Wem bereits die Beschreibungen etwa von "Amor Eterno" ("Carlos, einen alleinstehenden Sprachlehrer mittleren Alters, zieht es nach Dienstschluss immer wieder in einen kleinen Wald am Rand von Barcelona") oder "German Angst" ("Ein junges Mädchen, das nicht mit allen Lebewesen so fürsorglich umgeht wie mit ihren Meerschweinchen ...") gruselig erscheinen, der schließt im Kinosaal am besten die Augen. Um sie exakt in jenem Moment zu öffnen, wenn Sitznachbarn vor Amüsement kichern, während auf der Leinwand die Vorstellungskraft gesprengt wird. Danach will man unbedingt zur Nightline.

Viele Reisen in die Sowjetunion

Sergei Loznitsac

Atoms & Void

Sergej Loznitsa

Als besonderen Gast begrüßt das "Crossing Europe" Sergei Loznitsa. Ihm ist ein Tribute gewidmet, jeder seiner bis dato 18 Filme wird in Linz gezeigt, und Loznitsa wird am Festivalsamstag, 25. April, eine Master Class bei freiem Eintritt halten. Loznitsas Biografie liest sich wie bester Stoff für ein Drehbuch: in Weißrussland geboren, in Kiew Studium der Angewandten Mathematik und Arbeit am Institut für Kybernetik, in Moskau Ausbildung zum Filmemacher und in Deutschland schließlich nach mehreren Dokumentarfilmen Spielfilmregisseur.
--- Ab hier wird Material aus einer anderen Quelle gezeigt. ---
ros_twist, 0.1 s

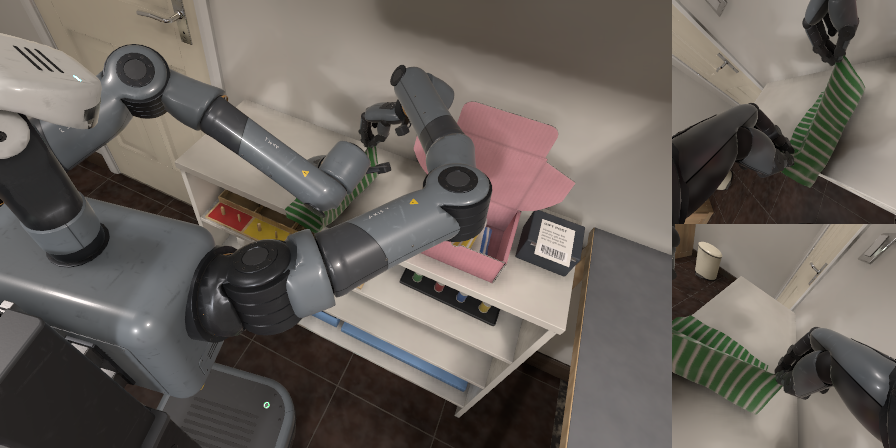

Wie sich junge FilmemacherInnen Aufmerksamkeit verschaffen können, wird bei zwei Talks das Thema sein. Im Festivalzentrum im OK | Offenes Kulturhaus, im Gelben Krokodil oder am großen Vorplatz kommt man schnell ins Gespräch, wenn abends eine Projektion auf dem Gebäude Film in ASCII-Code übersetzen wird. "Coded Intimacy" heißt die Arbeit des Künstlers Nathan Guo. So macht man sich definitiv bemerkbar.